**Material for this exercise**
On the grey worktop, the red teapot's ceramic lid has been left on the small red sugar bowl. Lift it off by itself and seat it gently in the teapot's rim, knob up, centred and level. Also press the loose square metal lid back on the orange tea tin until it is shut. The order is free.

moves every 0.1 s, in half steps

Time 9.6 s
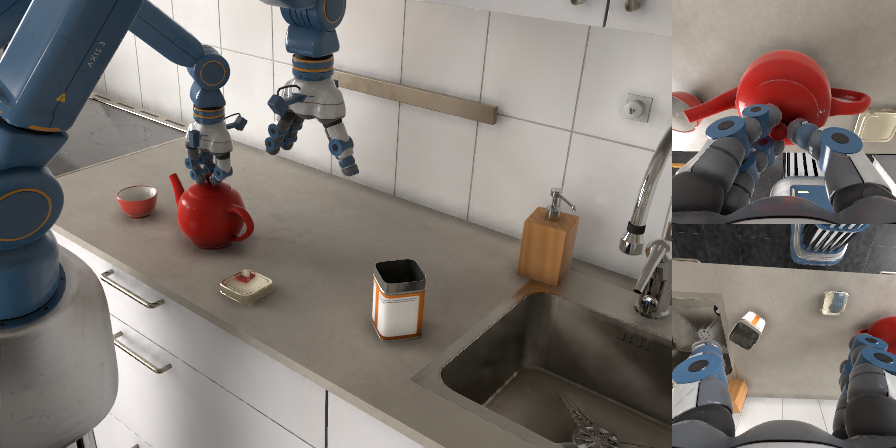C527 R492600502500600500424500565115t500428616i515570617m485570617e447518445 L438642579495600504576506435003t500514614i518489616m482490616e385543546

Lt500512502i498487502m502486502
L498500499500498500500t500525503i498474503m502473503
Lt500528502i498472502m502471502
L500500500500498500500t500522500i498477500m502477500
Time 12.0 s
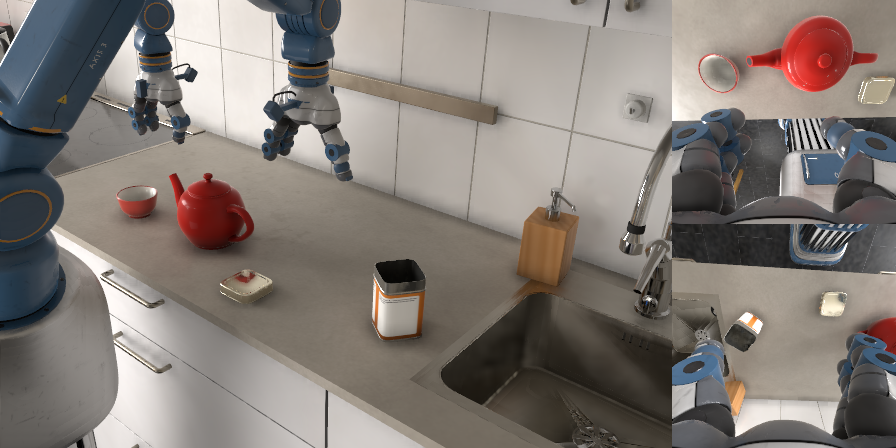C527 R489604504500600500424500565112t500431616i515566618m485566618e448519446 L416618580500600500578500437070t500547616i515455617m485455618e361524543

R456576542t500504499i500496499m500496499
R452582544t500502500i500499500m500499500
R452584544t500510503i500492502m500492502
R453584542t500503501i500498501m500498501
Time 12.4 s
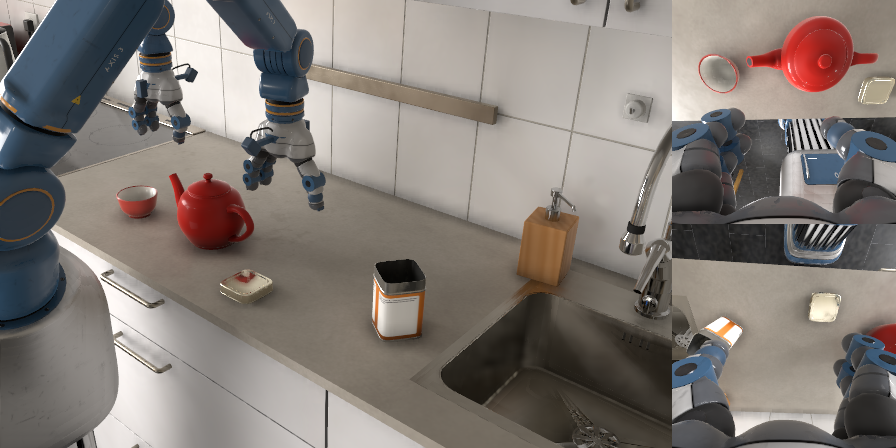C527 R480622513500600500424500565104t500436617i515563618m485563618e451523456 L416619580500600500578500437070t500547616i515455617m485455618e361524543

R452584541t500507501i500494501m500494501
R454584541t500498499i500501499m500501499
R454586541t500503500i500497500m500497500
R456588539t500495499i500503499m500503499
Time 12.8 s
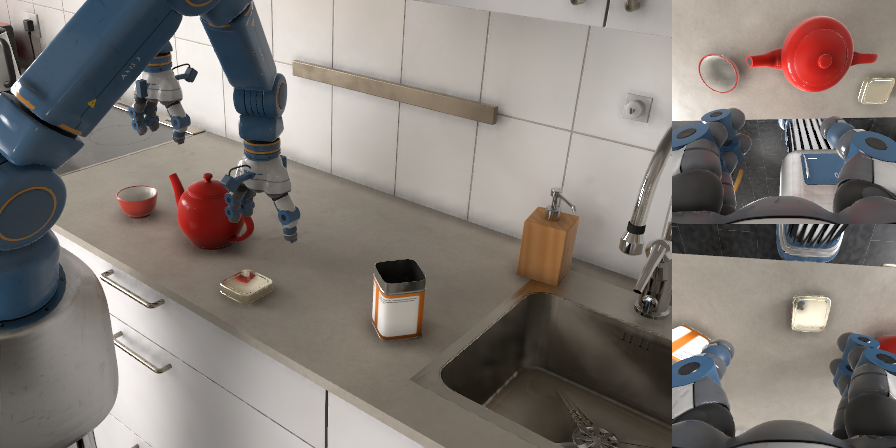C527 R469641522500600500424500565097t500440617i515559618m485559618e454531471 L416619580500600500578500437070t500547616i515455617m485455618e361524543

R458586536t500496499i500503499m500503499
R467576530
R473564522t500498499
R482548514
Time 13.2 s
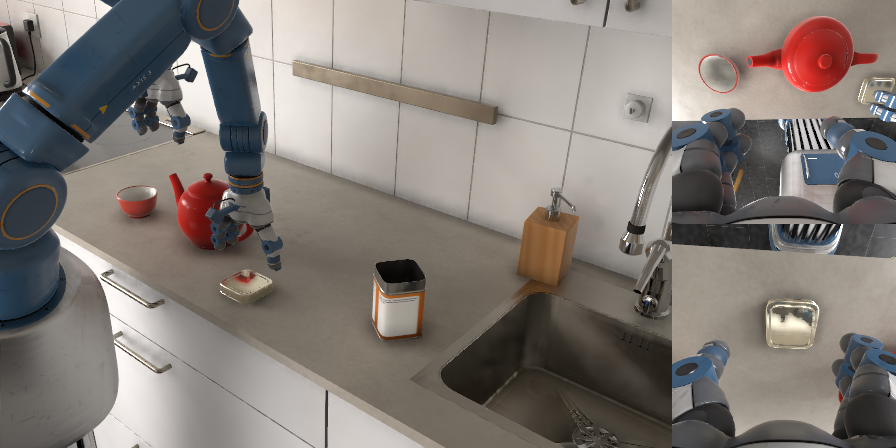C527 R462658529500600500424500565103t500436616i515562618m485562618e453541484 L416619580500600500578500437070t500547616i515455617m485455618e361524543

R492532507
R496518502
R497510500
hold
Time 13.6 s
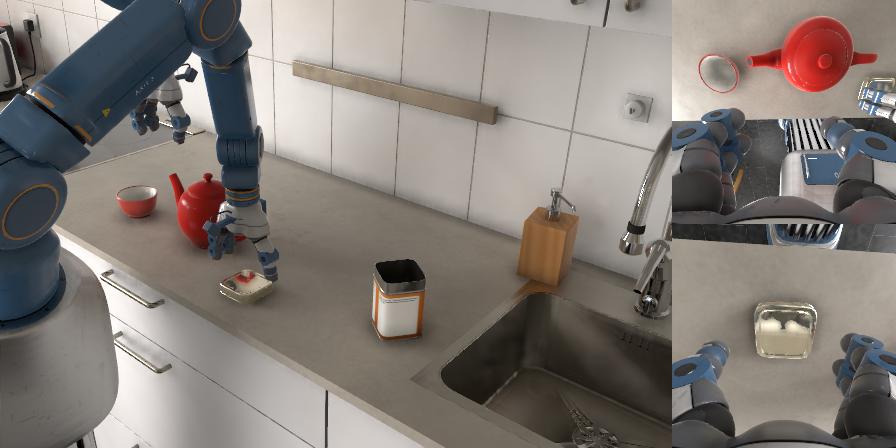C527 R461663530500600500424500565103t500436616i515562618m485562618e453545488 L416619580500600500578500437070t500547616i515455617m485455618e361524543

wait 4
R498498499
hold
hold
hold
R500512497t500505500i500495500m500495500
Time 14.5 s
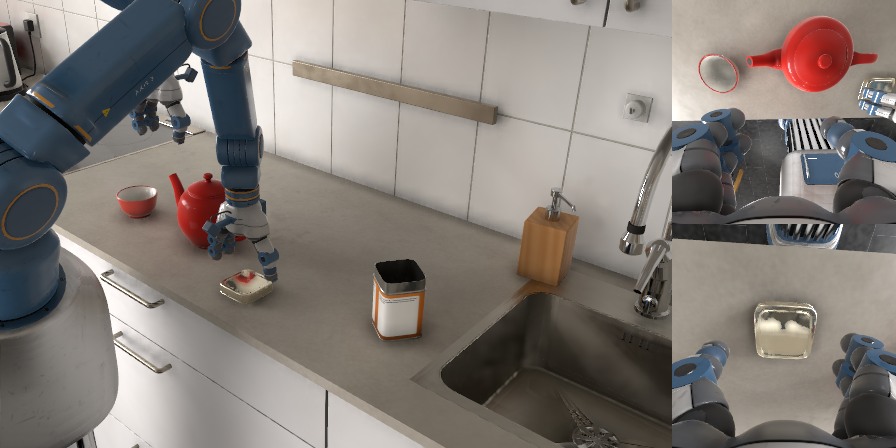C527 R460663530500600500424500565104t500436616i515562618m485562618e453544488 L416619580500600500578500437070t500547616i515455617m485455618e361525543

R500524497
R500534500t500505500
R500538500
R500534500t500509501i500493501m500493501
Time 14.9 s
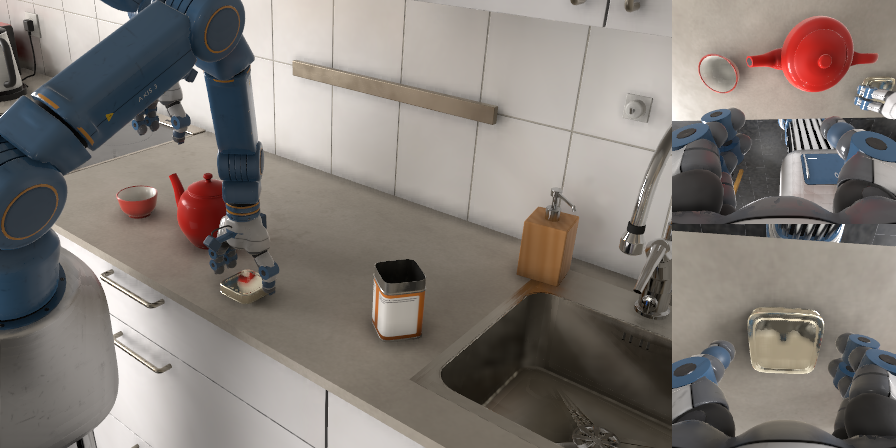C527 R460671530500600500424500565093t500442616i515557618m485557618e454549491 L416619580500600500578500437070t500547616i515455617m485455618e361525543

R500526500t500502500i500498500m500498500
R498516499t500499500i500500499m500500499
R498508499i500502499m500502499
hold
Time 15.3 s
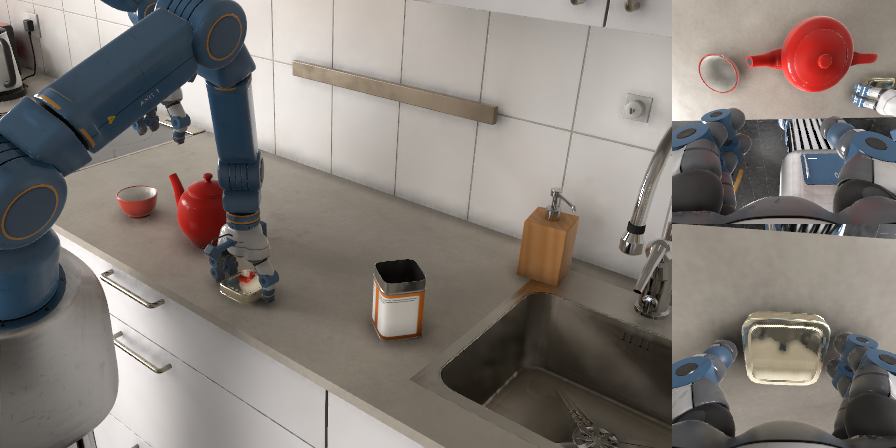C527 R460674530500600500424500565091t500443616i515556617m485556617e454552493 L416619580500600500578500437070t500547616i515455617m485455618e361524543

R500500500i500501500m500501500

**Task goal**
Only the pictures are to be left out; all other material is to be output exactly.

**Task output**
On the grey worktop, the red teapot's ceramic lid has been left on the small red sugar bowl. Lift it off by itself and seat it gently in the teapot's rim, knob up, centred and level. Also press the loose square metal lid back on the orange tea tin until it is shut. The order is free.

moves every 0.1 s, in half steps

Time 9.6 s
C527 R492600502500600500424500565115t500428616i515570617m485570617e447518445 L438642579495600504576506435003t500514614i518489616m482490616e385543546

Lt500512502i498487502m502486502
L498500499500498500500t500525503i498474503m502473503
Lt500528502i498472502m502471502
L500500500500498500500t500522500i498477500m502477500
Time 12.0 s
C527 R489604504500600500424500565112t500431616i515566618m485566618e448519446 L416618580500600500578500437070t500547616i515455617m485455618e361524543

R456576542t500504499i500496499m500496499
R452582544t500502500i500499500m500499500
R452584544t500510503i500492502m500492502
R453584542t500503501i500498501m500498501
Time 12.4 s
C527 R480622513500600500424500565104t500436617i515563618m485563618e451523456 L416619580500600500578500437070t500547616i515455617m485455618e361524543

R452584541t500507501i500494501m500494501
R454584541t500498499i500501499m500501499
R454586541t500503500i500497500m500497500
R456588539t500495499i500503499m500503499
Time 12.8 s
C527 R469641522500600500424500565097t500440617i515559618m485559618e454531471 L416619580500600500578500437070t500547616i515455617m485455618e361524543

R458586536t500496499i500503499m500503499
R467576530
R473564522t500498499
R482548514
Time 13.2 s
C527 R462658529500600500424500565103t500436616i515562618m485562618e453541484 L416619580500600500578500437070t500547616i515455617m485455618e361524543

R492532507
R496518502
R497510500
hold
Time 13.6 s
C527 R461663530500600500424500565103t500436616i515562618m485562618e453545488 L416619580500600500578500437070t500547616i515455617m485455618e361524543

wait 4
R498498499
hold
hold
hold
R500512497t500505500i500495500m500495500
Time 14.5 s
C527 R460663530500600500424500565104t500436616i515562618m485562618e453544488 L416619580500600500578500437070t500547616i515455617m485455618e361525543

R500524497
R500534500t500505500
R500538500
R500534500t500509501i500493501m500493501
Time 14.9 s
C527 R460671530500600500424500565093t500442616i515557618m485557618e454549491 L416619580500600500578500437070t500547616i515455617m485455618e361525543

R500526500t500502500i500498500m500498500
R498516499t500499500i500500499m500500499
R498508499i500502499m500502499
hold
Time 15.3 s
C527 R460674530500600500424500565091t500443616i515556617m485556617e454552493 L416619580500600500578500437070t500547616i515455617m485455618e361524543

R500500500i500501500m500501500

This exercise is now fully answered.